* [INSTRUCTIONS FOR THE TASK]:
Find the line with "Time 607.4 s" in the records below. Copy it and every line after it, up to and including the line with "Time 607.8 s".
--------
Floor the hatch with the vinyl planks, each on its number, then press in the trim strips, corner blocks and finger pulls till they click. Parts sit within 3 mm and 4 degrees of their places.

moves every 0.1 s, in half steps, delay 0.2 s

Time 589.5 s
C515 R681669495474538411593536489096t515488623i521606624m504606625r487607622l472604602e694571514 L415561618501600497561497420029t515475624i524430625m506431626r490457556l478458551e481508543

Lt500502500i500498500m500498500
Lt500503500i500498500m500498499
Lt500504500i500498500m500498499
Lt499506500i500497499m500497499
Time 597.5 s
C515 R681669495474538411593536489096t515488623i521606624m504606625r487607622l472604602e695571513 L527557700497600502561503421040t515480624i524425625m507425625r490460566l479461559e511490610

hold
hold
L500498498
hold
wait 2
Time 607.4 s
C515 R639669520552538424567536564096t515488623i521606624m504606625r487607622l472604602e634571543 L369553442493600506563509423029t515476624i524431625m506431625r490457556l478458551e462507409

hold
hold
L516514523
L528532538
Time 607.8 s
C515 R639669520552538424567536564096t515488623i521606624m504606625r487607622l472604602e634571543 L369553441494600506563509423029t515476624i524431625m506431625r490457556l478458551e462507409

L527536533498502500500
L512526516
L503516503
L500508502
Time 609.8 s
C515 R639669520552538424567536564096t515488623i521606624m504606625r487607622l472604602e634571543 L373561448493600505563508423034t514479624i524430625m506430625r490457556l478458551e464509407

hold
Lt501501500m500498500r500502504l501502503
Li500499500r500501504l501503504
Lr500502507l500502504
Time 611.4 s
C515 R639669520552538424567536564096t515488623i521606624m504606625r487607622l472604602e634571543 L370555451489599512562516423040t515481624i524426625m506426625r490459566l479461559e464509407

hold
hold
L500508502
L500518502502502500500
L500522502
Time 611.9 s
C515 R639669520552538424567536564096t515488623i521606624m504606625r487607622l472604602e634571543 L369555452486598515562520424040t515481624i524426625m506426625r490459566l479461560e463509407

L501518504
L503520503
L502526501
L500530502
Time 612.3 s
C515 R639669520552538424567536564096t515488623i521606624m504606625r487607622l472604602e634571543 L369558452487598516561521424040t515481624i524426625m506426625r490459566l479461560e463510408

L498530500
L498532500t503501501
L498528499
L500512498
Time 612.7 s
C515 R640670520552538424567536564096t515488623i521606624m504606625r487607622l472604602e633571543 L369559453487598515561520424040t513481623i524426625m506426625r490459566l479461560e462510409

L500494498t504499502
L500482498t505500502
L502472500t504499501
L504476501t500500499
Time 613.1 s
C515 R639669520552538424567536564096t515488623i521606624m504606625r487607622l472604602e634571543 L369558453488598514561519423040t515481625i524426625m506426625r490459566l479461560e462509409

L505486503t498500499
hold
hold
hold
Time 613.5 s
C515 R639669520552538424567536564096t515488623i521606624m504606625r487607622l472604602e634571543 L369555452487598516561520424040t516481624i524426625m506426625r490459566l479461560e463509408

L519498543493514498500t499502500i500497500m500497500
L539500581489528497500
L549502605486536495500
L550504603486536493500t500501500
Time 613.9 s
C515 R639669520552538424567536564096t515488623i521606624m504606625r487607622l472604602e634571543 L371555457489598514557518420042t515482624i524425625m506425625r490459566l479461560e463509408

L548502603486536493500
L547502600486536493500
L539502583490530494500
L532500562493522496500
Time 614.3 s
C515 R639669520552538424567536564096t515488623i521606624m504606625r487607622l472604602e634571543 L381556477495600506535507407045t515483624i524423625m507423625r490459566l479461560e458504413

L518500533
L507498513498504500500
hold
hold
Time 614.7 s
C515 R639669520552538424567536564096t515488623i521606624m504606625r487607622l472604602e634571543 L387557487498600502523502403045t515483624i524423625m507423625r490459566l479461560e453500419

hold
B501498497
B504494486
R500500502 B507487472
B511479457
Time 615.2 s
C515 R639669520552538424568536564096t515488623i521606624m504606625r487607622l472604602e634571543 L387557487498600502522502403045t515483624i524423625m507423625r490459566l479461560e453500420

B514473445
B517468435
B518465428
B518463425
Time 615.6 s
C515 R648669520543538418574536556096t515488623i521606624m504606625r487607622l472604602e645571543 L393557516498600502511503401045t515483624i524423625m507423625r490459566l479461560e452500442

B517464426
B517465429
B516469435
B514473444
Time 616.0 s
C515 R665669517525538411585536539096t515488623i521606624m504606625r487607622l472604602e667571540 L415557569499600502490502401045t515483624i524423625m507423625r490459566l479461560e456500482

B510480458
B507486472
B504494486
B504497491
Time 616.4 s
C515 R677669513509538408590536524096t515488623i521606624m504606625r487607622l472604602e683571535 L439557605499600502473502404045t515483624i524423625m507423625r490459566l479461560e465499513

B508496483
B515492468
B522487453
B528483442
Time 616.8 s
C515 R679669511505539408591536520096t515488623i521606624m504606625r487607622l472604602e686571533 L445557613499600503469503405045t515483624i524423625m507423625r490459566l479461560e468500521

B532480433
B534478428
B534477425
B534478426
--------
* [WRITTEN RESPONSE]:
Time 607.4 s
C515 R639669520552538424567536564096t515488623i521606624m504606625r487607622l472604602e634571543 L369553442493600506563509423029t515476624i524431625m506431625r490457556l478458551e462507409

hold
hold
L516514523
L528532538
Time 607.8 s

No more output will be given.